If `f: A-> B` and `g: B-> C` be the bijective function, then `(gof)^(-1)` is:

To solve the problem, we need to find the inverse of the composition of two bijective functions \( g \) and \( f \), denoted as \( (g \circ f)^{-1} \). ### Step-by-Step Solution: 1. **Understand the Composition of Functions**: The composition \( g \circ f \) means that we first apply the function \( f \) and then apply the function \( g \).

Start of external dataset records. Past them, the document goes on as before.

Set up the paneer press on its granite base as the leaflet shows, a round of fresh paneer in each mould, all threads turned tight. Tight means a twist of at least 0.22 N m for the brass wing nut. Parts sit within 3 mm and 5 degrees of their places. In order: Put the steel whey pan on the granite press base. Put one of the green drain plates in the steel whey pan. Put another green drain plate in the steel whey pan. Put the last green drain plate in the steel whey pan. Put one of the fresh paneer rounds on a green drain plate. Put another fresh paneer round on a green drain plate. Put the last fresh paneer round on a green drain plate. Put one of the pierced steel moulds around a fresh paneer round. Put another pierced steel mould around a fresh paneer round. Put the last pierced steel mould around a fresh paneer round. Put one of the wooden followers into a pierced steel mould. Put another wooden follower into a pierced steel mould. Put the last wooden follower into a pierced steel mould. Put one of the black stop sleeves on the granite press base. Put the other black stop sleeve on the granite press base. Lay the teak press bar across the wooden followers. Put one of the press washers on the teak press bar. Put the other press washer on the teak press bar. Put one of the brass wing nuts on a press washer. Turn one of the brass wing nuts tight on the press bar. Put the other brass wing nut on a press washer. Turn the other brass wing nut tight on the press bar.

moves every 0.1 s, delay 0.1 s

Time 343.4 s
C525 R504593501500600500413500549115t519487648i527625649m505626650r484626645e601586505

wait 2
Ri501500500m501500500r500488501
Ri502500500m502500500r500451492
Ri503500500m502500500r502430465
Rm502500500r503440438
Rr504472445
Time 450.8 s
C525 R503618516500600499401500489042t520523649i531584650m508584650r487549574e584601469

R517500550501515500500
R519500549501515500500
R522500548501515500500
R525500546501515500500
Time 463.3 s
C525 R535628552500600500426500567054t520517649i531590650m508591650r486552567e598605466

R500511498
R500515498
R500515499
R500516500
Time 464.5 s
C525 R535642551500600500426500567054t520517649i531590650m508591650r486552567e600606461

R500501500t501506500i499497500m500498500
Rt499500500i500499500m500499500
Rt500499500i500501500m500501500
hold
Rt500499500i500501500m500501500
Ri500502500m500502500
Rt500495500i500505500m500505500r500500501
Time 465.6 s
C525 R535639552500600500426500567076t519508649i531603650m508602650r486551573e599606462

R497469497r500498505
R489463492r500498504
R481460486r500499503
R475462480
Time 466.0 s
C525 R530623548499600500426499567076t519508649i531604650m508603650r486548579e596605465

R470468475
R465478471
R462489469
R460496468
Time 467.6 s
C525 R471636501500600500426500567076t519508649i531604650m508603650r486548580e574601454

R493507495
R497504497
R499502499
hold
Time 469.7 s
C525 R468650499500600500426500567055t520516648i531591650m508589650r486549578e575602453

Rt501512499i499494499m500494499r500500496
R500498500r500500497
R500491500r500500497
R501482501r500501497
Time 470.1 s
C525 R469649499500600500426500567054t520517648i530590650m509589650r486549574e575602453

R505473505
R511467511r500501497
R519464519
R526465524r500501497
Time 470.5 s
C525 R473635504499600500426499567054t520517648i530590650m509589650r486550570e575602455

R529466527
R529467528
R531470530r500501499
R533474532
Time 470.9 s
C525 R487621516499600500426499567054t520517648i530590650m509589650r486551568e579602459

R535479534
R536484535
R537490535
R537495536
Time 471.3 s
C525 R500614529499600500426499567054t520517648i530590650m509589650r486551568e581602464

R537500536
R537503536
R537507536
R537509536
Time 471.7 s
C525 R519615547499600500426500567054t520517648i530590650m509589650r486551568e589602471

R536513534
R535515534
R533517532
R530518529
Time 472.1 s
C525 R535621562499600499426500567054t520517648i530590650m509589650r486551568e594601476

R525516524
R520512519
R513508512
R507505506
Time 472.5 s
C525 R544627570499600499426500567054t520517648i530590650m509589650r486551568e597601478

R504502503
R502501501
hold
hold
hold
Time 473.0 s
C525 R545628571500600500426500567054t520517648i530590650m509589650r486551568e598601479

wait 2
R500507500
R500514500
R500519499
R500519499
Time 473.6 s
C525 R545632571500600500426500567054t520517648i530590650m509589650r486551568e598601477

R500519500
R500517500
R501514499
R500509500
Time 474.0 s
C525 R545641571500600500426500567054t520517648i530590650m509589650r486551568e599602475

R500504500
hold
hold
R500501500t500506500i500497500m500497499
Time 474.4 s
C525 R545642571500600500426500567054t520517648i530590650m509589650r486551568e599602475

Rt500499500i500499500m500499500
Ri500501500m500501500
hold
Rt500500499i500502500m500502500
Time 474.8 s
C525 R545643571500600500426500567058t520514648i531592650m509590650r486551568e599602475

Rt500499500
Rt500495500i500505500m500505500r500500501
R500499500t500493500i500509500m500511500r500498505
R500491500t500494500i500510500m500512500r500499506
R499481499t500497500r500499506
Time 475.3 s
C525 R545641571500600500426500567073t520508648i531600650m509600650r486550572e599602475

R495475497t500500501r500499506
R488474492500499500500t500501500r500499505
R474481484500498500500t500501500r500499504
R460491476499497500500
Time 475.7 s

So, if \( x \) is in set \( A \), then: \[ (g \circ f)(x) = g(f(x)) \] This means \( g \circ f \) is a function from set \( A \) to set \( C \). 2. **Properties of Bijective Functions**: Since both \( f \) and \( g \) are bijective, they have inverses \( f^{-1} \) and \( g^{-1} \) respectively. A bijective function is both one-to-one (injective) and onto (surjective). 3. **Finding the Inverse of the Composition**: The inverse of a composition of functions can be expressed as: \[ (g \circ f)^{-1} = f^{-1} \circ g^{-1} \] This means that to find the inverse of \( g \circ f \), we first apply \( g^{-1} \) and then \( f^{-1} \). 4. **Determine the Domain and Codomain**: - The function \( g \circ f \) maps from \( A \) to \( C \). - Therefore, the inverse \( (g \circ f)^{-1} \) will map from \( C \) to \( A \). 5. **Conclusion**: Thus, the correct expression for \( (g \circ f)^{-1} \) is: \[ (g \circ f)^{-1} = f^{-1} \circ g^{-1} \] ### Final Answer: The correct option is: \[ (g \circ f)^{-1} = f^{-1} \circ g^{-1} \]